Белинский язвительно хохотнул:
— У этих безмозглых кретинов всегда что-нибудь есть... против таланта, против ума.
Он же растерянно сообщил:
— Дело для меня, между прочим, слишком серьёзно.
Белинский рассмеялся невесело:
— Ещё бы! Гоголь написал-таки нам свою новую вещь, и вот извольте, расейская действительность пустилась шутки шутить!
Он не к месту и сбивчиво изъяснил:
— Мне похмелье от этих интриг да комедий.
Белинский фыркнул:
— Да они с ума сведут кого хочешь! Мне страшно бывает после рукоприкладства цензуры на свои корректуры глядеть!
Он пожаловался стеснительно, пряча глаза:
— Все мои средства, всё существованье моё заключается единственно в этой поэме, а дело склонилось к тому, чтобы последний кусок хлеба вырвать из рук, выработанный, между прочим, семью годами самоотвержения, отчуждения от мира, от всех его выгод. Другого я ничего не могу для существованья моего предпринять.
Белинский пронзительно вскрикивал:
— Ах, негодяи! Ах, подлецы! Ах, скудоумные мокрицы! Нет в мире казни, которая их бы достойна была! Они убивают величайшего гения! Они готовы удавить его петлёй нищеты!
Он посетовал:
— Может быть, они вовсе не знают об этом. Может быть, не успели обдумать моё положение. Не может же быть душа обыкновенного человека до такой степени бесчувственна и черства.
Белинский вознегодовал:
— Как вы можете, Гоголь? Они же не люди!
Он искренно возразил:
— Нет, они люди. Мне сдаётся, что они заблудились, они только ждут вразумляюще-беспощадного слова, которое бы пробудило и очистило их. Но некому, ещё некому сказать это беспощадное слово так, чтобы достало оно, чтобы дошло до самого сердца любого из нас, в каком бы месте, в какой бы должности он ни служил.

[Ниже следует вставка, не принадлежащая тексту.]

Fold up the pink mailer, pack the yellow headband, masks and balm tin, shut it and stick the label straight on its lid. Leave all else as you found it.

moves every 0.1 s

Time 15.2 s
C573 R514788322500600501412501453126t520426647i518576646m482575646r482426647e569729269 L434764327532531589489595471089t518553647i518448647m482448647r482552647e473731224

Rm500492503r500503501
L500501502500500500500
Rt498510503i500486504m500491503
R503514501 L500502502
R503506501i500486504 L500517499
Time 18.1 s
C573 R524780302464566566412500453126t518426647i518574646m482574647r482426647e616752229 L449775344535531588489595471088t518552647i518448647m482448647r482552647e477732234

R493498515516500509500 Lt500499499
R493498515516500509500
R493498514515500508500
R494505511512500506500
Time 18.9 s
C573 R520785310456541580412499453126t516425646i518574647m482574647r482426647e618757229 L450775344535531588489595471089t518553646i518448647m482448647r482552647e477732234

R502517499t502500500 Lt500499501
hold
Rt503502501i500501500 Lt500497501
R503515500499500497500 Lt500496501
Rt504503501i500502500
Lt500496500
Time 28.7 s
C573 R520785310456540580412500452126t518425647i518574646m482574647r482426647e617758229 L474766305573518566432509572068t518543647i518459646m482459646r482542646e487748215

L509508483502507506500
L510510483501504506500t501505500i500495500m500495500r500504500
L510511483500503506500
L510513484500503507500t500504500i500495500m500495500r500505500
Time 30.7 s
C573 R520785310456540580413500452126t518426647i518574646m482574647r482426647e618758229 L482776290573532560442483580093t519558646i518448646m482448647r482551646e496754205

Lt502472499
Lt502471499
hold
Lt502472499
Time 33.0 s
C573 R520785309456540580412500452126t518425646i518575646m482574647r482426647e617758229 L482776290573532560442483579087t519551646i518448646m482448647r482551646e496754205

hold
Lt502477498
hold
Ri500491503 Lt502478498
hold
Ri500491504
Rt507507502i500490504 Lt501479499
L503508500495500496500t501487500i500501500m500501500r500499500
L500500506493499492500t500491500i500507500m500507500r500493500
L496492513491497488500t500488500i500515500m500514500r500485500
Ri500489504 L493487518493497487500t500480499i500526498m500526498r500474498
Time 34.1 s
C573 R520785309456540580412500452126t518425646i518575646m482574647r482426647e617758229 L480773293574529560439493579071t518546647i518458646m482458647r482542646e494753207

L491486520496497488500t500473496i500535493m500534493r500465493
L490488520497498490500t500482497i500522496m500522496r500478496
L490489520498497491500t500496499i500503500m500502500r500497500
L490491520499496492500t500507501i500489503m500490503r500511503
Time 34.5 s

Белинский так и набросился на него:
— Мало вы сказали этим олухам слов!
Он смешался:
— Вот поглядим...
Белинский возмутился:
— Ну, чего тут смотреть?
Он подал портфель, сутулясь, отчего-то не глядя в глаза:
— Вот моя рукопись. Вам одному доверяю её. Отвезите её как есть в Петербург, подайте тамошним цензорам. Со всей силой своего убежденья скажите, что противогосударственного в моей поэме не содержится ничего. Убедите пламенем своего красноречия. Будем надеяться, что петербургские поумнее московских и у вас получится то, на что я, многогрешный, оказался здесь не способен. Если и то не поможет, идите прямо к Жуковскому: пусть представит на решение государя.
Приняв портфель, как ребёнка, Белинский ласково, будто даже мечтательно заговорил:
— Вот теперь-то уж я напишу! О, как я теперь напишу!
Тотчас простив ему все излишества страсти, он спросил:
— Напишите, именно вам необходимо об ней написать.
Разомлев от восторга, поблескивая небесно-голубыми глазами, Белинский сладким полушёпотом обещал:
— Прекрасный, великолепный, счастливейший труд для меня!
Он поощрял, уже улыбаясь счастливо:
— Подобные вещи выходят у вас превосходно. Однако же, умоляю вас, не спешите, не промахнитесь, как промахнулись с Грибоедовым.